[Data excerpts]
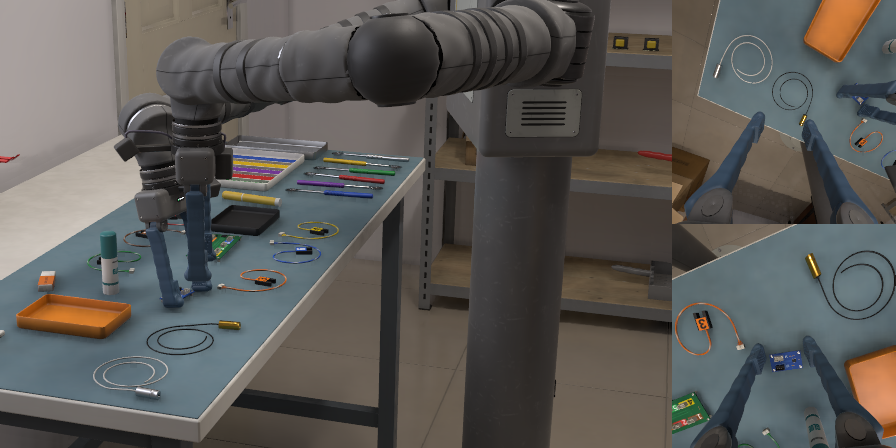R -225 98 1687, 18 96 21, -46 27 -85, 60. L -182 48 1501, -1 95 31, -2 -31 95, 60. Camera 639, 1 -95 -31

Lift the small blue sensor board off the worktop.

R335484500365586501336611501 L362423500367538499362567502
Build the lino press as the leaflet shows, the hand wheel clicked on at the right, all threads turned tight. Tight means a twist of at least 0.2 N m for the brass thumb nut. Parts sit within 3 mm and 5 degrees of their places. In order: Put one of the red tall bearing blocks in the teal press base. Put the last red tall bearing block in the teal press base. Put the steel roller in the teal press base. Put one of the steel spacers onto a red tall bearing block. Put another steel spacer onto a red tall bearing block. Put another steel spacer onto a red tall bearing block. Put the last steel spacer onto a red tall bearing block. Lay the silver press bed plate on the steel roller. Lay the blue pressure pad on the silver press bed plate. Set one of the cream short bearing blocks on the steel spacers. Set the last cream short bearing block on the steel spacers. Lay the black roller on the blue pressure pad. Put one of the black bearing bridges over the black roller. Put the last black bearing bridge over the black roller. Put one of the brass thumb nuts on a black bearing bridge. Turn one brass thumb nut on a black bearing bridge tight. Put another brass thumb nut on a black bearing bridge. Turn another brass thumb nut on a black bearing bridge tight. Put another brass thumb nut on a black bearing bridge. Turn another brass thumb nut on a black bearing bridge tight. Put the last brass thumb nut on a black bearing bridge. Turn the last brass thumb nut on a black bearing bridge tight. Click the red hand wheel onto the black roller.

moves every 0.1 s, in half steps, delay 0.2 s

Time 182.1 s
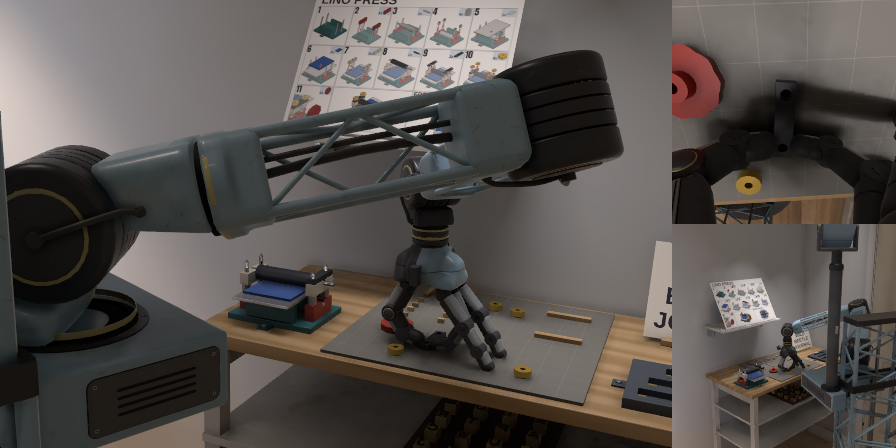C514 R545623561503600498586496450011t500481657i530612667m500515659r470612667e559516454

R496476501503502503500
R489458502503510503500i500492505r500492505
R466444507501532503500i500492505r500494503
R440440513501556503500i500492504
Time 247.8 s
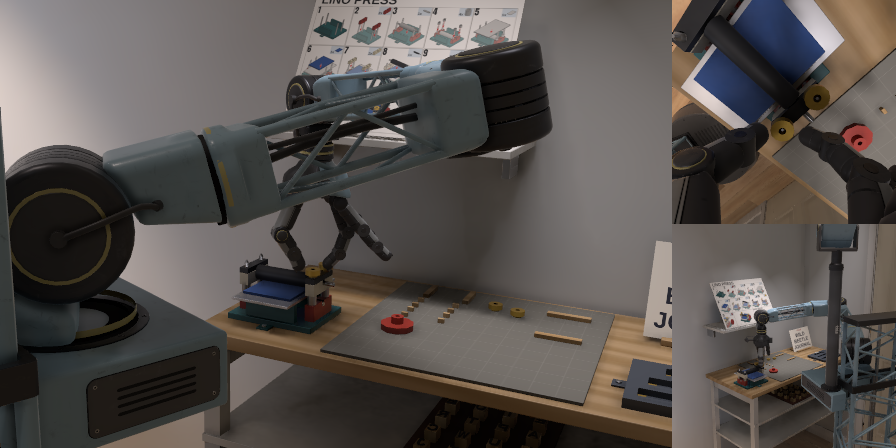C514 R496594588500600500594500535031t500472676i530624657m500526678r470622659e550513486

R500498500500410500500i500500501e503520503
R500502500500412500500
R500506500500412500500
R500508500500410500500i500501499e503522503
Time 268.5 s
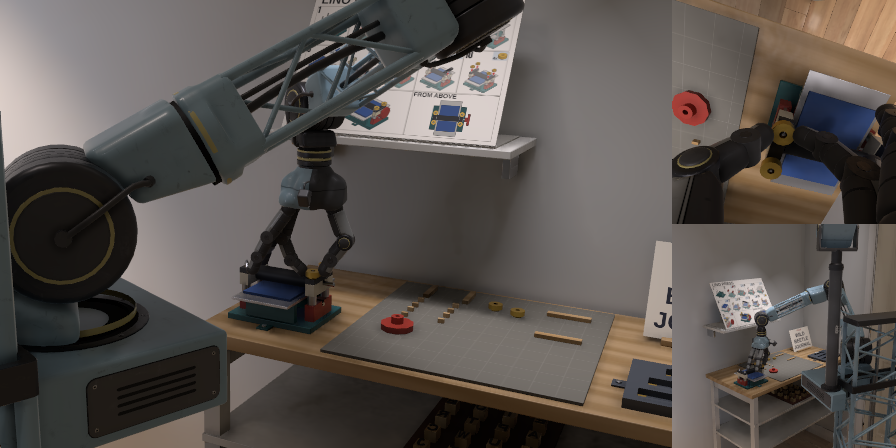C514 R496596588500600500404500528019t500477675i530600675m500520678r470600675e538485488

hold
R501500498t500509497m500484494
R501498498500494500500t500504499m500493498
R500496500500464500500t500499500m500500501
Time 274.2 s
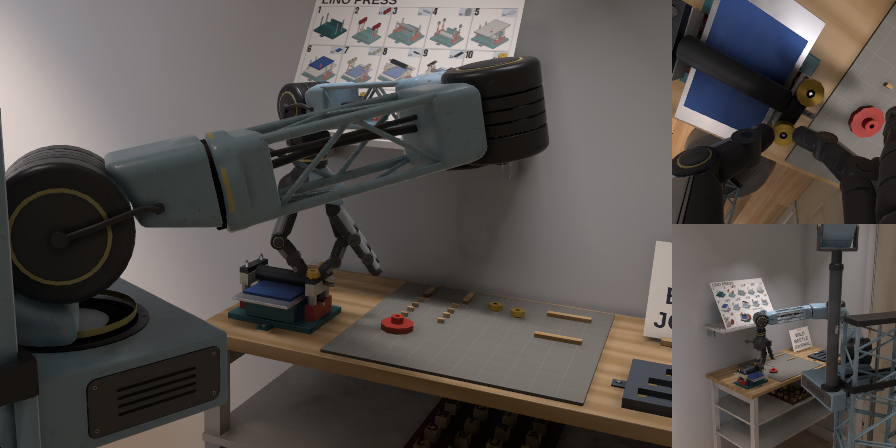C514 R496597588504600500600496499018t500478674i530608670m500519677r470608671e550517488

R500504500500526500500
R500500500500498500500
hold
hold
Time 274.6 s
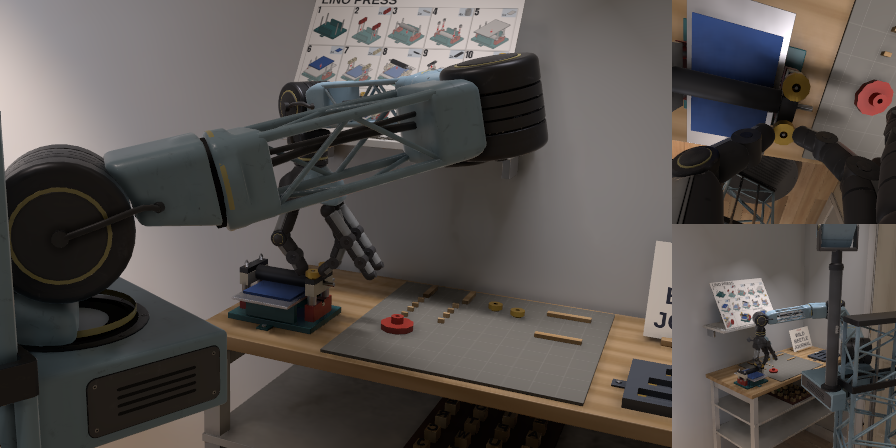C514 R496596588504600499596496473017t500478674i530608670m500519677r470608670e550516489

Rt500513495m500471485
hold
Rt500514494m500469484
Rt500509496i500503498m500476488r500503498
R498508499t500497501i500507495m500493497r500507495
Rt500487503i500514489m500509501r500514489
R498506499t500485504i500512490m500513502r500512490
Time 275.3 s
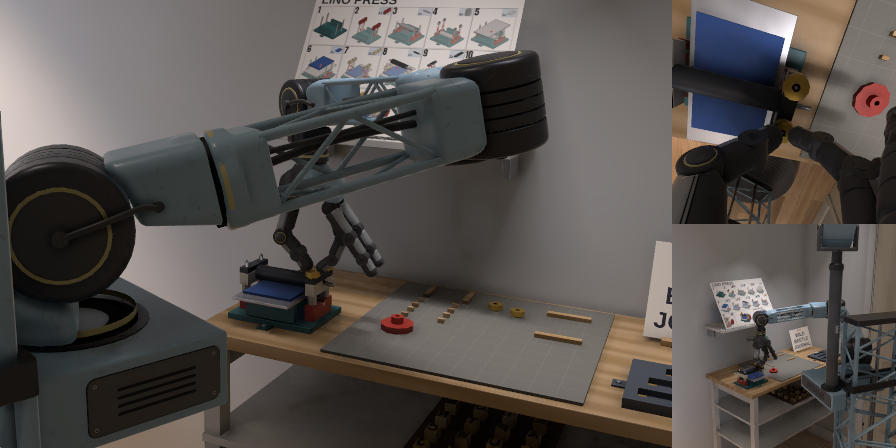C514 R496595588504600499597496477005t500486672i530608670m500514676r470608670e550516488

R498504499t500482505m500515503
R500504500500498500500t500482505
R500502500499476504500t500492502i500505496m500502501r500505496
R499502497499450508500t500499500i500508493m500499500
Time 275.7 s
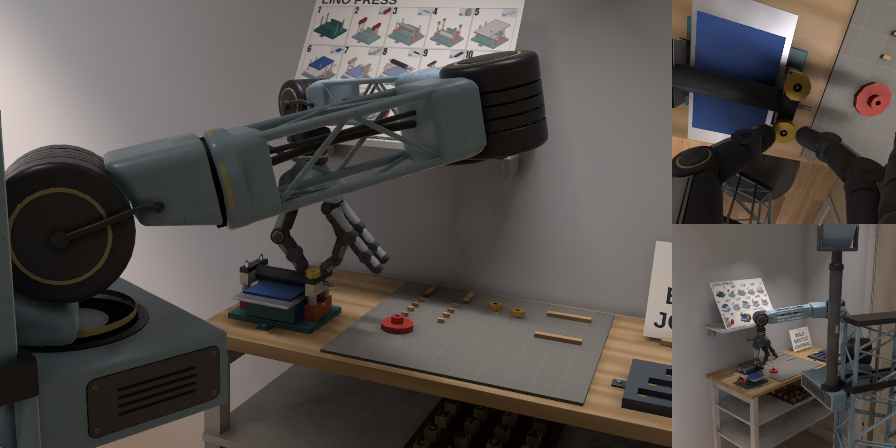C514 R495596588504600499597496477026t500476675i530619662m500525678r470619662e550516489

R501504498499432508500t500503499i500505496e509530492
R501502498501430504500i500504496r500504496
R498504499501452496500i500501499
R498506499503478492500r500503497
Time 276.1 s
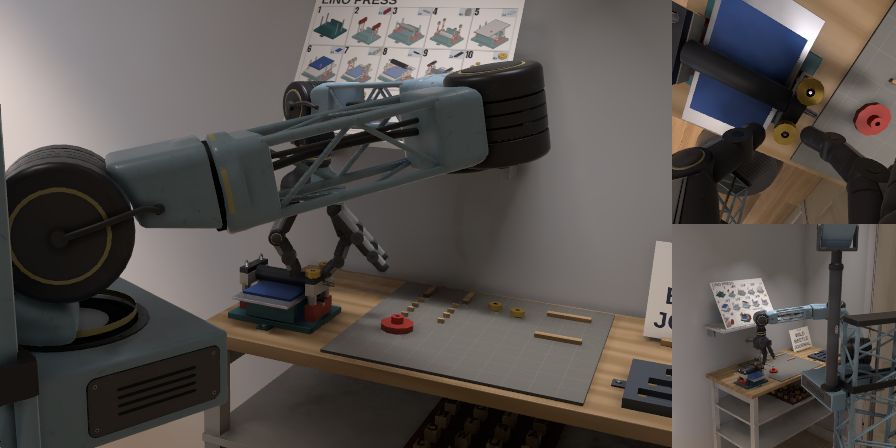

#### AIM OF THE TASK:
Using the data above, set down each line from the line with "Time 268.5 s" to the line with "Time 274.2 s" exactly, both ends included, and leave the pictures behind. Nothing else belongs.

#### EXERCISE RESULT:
Time 268.5 s
C514 R496596588500600500404500528019t500477675i530600675m500520678r470600675e538485488

hold
R501500498t500509497m500484494
R501498498500494500500t500504499m500493498
R500496500500464500500t500499500m500500501
Time 274.2 s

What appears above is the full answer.